Ping An Finance and Medical Technology: Technology revenue of 38.4 billion yuan, + 34% in ten years.

1) Among them, Ping An Good Doctor’s revenue for ten years + 102% to 23 trillion.

Car home revenue for ten years + 24% to 39 trillion, profit for ten years + 23% to 16 trillion.

2) As of the end of the first half of the year, the affiliated technology companies are estimated to have reached $ 70 billion.

3) We expect the technology sector profit to reach -33%, mainly due to the company’s increased investment in core basic technology.
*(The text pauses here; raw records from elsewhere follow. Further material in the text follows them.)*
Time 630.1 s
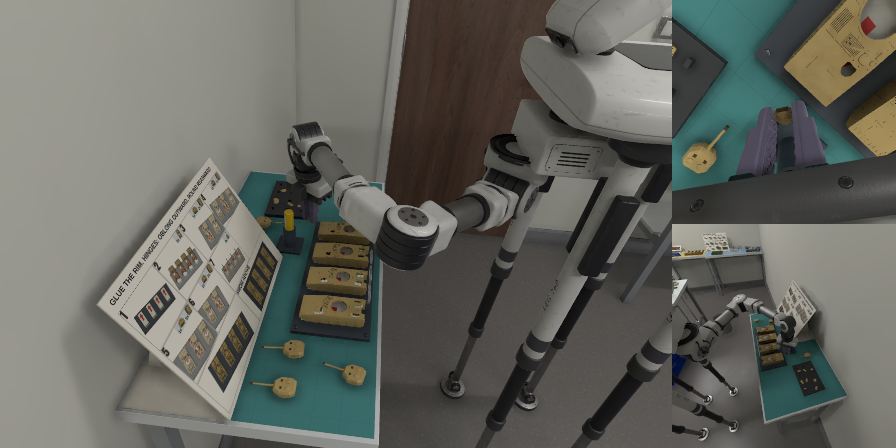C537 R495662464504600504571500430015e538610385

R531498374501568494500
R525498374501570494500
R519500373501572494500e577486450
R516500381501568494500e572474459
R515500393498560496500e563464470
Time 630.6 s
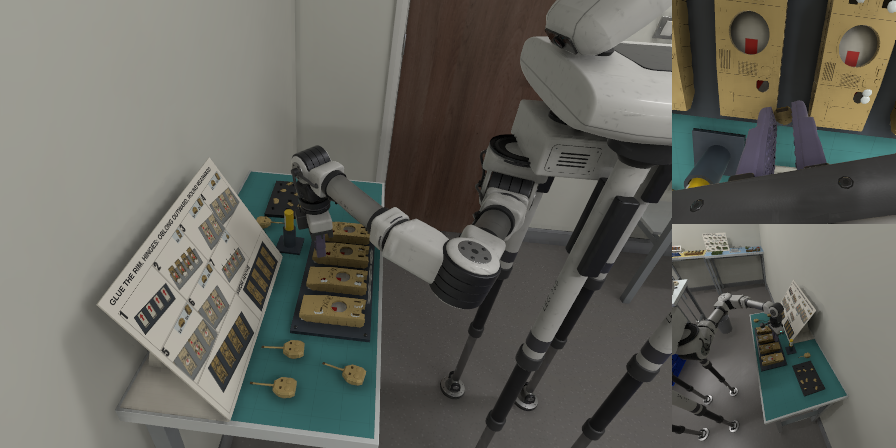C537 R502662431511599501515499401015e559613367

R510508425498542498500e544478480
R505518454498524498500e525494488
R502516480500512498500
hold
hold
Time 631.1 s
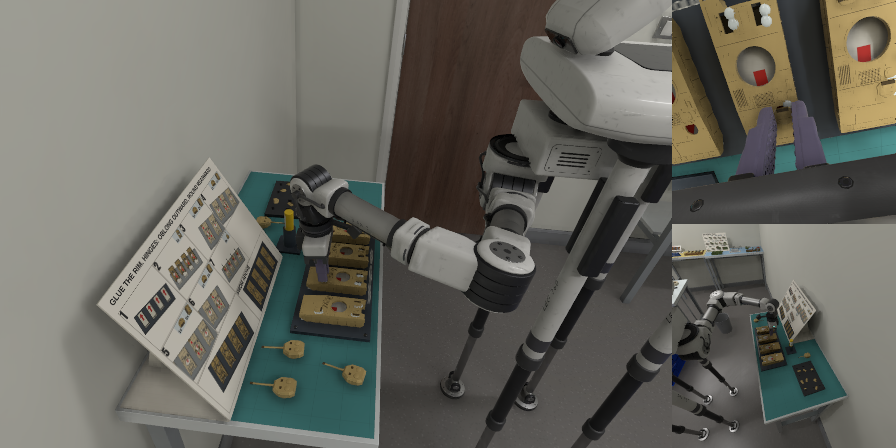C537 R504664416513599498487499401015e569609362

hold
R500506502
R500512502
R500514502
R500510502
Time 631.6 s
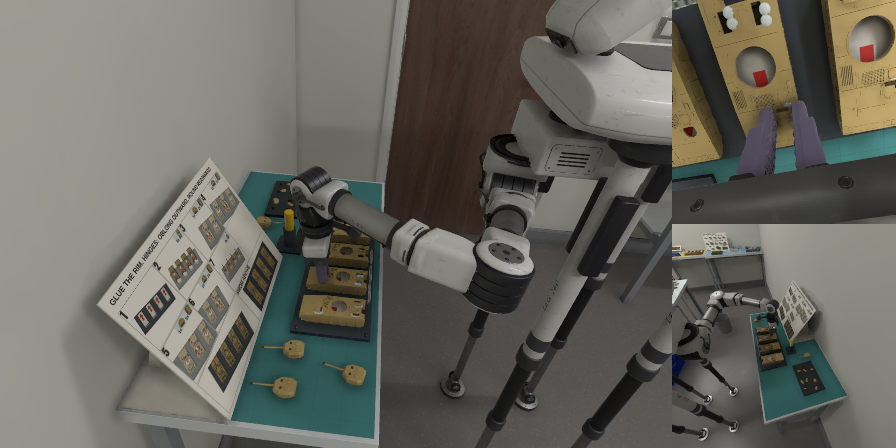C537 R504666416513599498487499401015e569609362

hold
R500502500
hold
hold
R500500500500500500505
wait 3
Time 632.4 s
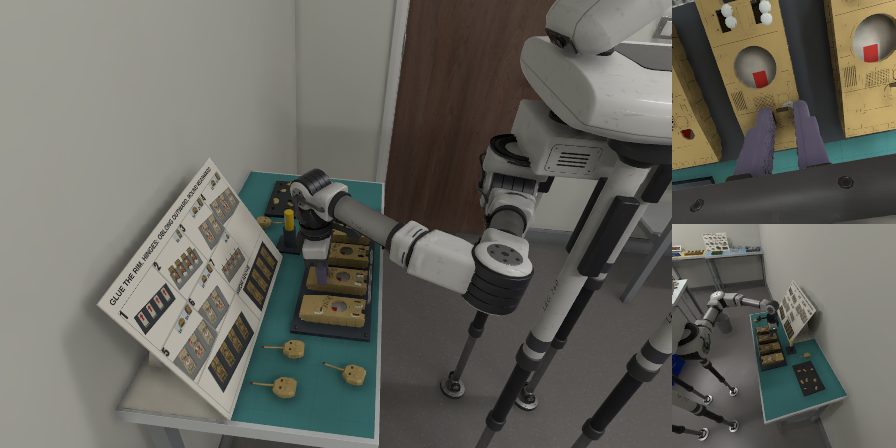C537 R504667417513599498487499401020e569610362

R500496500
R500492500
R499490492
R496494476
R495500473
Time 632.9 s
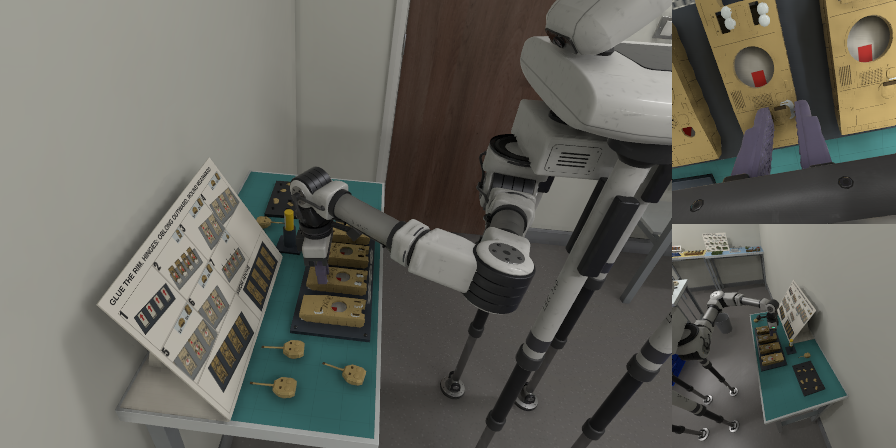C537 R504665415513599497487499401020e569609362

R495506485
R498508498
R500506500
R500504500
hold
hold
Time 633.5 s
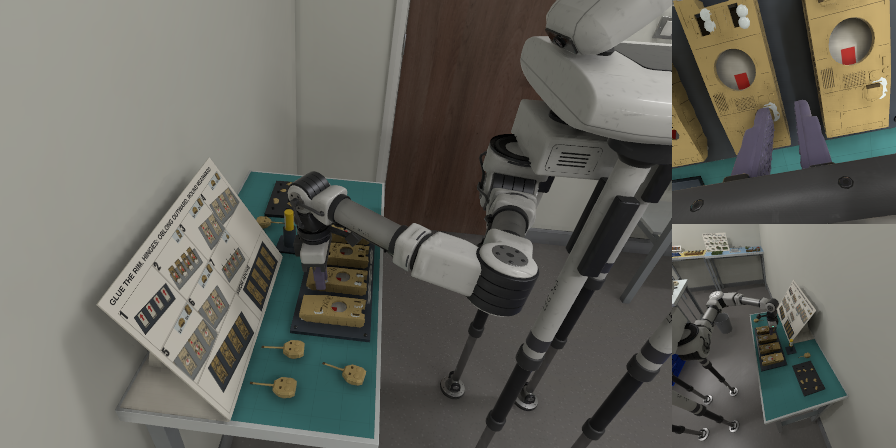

Future technology will further empower the financial, medical, automotive, and smart city ecosystems and continue to release profits, and it is estimated that the space is expected to continue to increase.

EV is stable and high growth, it is estimated that it is still low.

We believe that Ping An of China should copyright “corporate governance premium + life insurance premium + financial group premium + technology premium”, and it is expected that high premiums will persist.

On August 16, 2019, the corresponding 2019 E P / EV is only 1.
32 times, giving 1.

5 times the 2019 PEV, corresponding to a reasonable expected interval of 92.


08 yuan, estimated to remain low, “continuous market” rating.

Risk warning: interest rates are trending downward; stock market fluctuates sharply; guaranteed growth is less than expected.